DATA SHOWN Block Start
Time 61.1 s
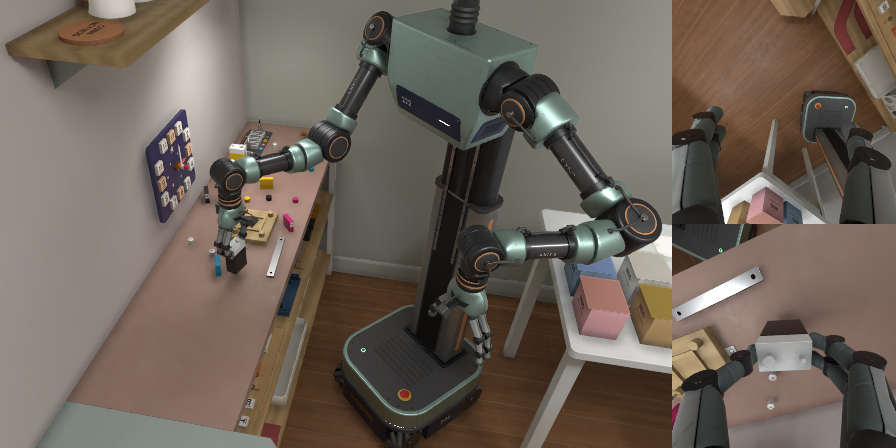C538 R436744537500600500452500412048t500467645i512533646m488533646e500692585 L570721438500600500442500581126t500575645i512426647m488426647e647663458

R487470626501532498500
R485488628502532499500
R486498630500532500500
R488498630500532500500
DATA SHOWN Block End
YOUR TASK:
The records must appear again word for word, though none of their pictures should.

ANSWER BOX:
Time 61.1 s
C538 R436744537500600500452500412048t500467645i512533646m488533646e500692585 L570721438500600500442500581126t500575645i512426647m488426647e647663458

R487470626501532498500
R485488628502532499500
R486498630500532500500
R488498630500532500500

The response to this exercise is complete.